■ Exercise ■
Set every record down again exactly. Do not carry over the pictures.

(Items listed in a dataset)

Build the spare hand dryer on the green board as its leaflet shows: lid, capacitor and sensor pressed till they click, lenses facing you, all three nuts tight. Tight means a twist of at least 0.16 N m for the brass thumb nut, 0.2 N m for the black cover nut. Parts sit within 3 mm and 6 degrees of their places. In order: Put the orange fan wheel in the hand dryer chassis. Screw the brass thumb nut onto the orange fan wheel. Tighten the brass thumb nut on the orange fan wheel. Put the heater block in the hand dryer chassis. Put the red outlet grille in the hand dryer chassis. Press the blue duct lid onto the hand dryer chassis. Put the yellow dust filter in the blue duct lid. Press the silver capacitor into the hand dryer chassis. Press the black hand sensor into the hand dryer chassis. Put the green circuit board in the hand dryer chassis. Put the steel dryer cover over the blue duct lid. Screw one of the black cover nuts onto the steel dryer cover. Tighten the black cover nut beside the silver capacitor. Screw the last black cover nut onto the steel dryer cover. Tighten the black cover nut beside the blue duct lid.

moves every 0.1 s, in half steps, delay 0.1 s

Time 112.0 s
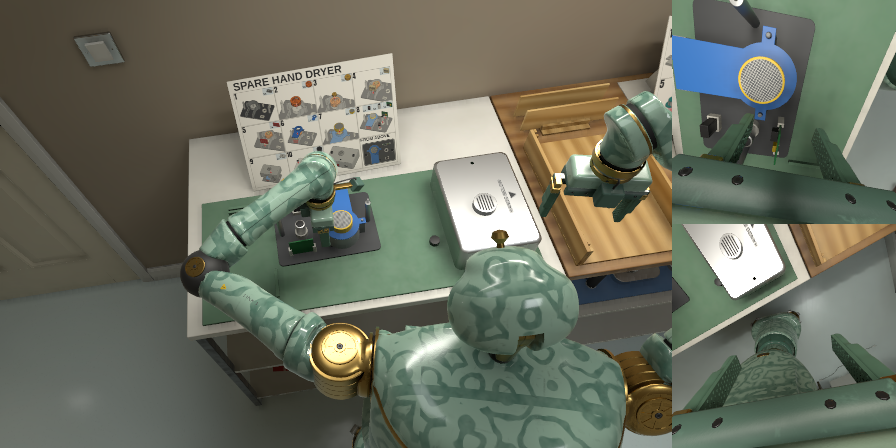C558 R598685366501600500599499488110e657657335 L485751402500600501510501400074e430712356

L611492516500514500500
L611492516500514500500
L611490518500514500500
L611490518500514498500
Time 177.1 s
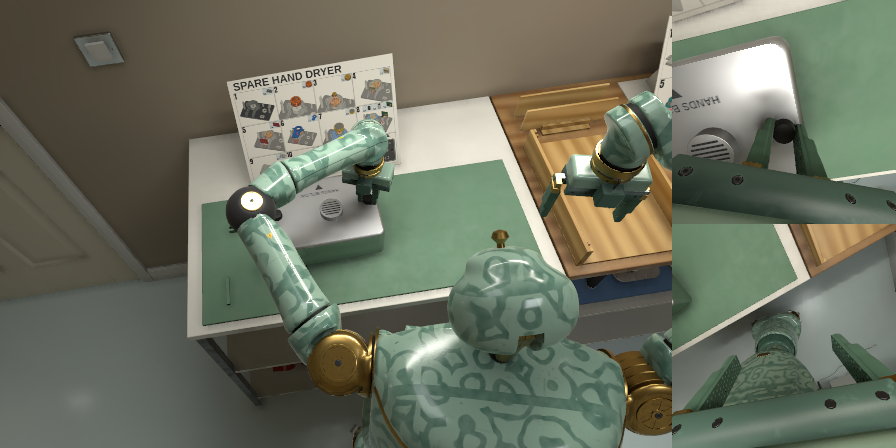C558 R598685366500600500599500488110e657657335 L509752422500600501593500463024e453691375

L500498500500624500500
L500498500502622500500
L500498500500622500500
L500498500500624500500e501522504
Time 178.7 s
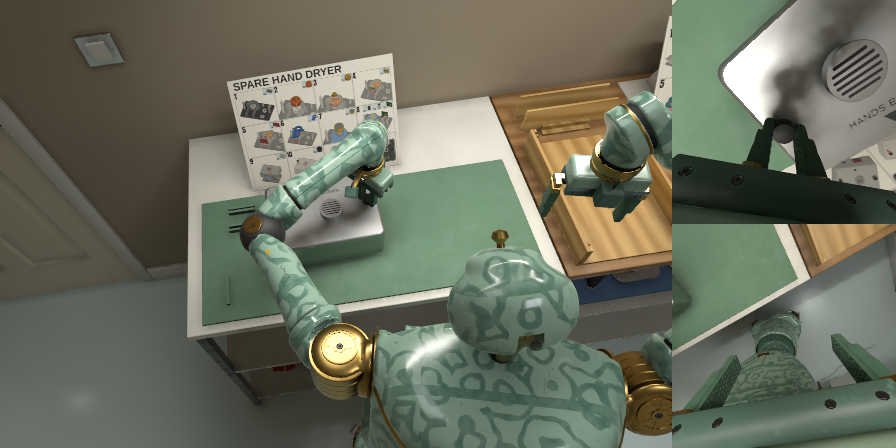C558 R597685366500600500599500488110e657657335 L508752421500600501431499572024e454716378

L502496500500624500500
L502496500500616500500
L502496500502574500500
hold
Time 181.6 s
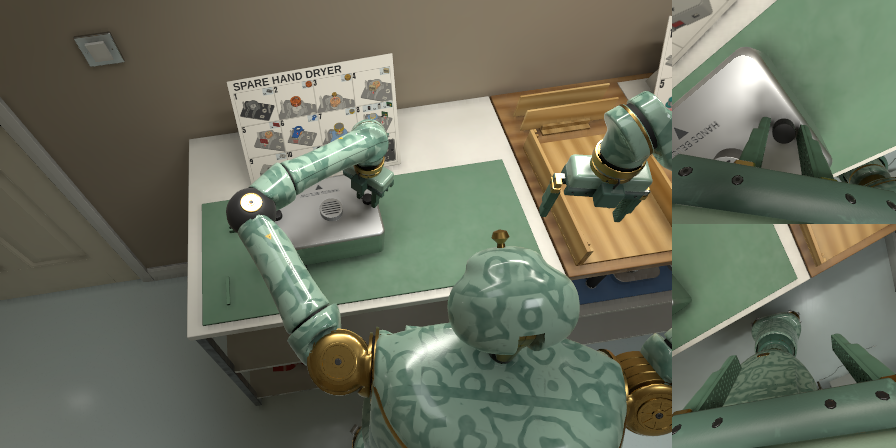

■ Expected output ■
Build the spare hand dryer on the green board as its leaflet shows: lid, capacitor and sensor pressed till they click, lenses facing you, all three nuts tight. Tight means a twist of at least 0.16 N m for the brass thumb nut, 0.2 N m for the black cover nut. Parts sit within 3 mm and 6 degrees of their places. In order: Put the orange fan wheel in the hand dryer chassis. Screw the brass thumb nut onto the orange fan wheel. Tighten the brass thumb nut on the orange fan wheel. Put the heater block in the hand dryer chassis. Put the red outlet grille in the hand dryer chassis. Press the blue duct lid onto the hand dryer chassis. Put the yellow dust filter in the blue duct lid. Press the silver capacitor into the hand dryer chassis. Press the black hand sensor into the hand dryer chassis. Put the green circuit board in the hand dryer chassis. Put the steel dryer cover over the blue duct lid. Screw one of the black cover nuts onto the steel dryer cover. Tighten the black cover nut beside the silver capacitor. Screw the last black cover nut onto the steel dryer cover. Tighten the black cover nut beside the blue duct lid.

moves every 0.1 s, in half steps, delay 0.1 s

Time 112.0 s
C558 R598685366501600500599499488110e657657335 L485751402500600501510501400074e430712356

L611492516500514500500
L611492516500514500500
L611490518500514500500
L611490518500514498500
Time 177.1 s
C558 R598685366500600500599500488110e657657335 L509752422500600501593500463024e453691375

L500498500500624500500
L500498500502622500500
L500498500500622500500
L500498500500624500500e501522504
Time 178.7 s
C558 R597685366500600500599500488110e657657335 L508752421500600501431499572024e454716378

L502496500500624500500
L502496500500616500500
L502496500502574500500
hold
Time 181.6 s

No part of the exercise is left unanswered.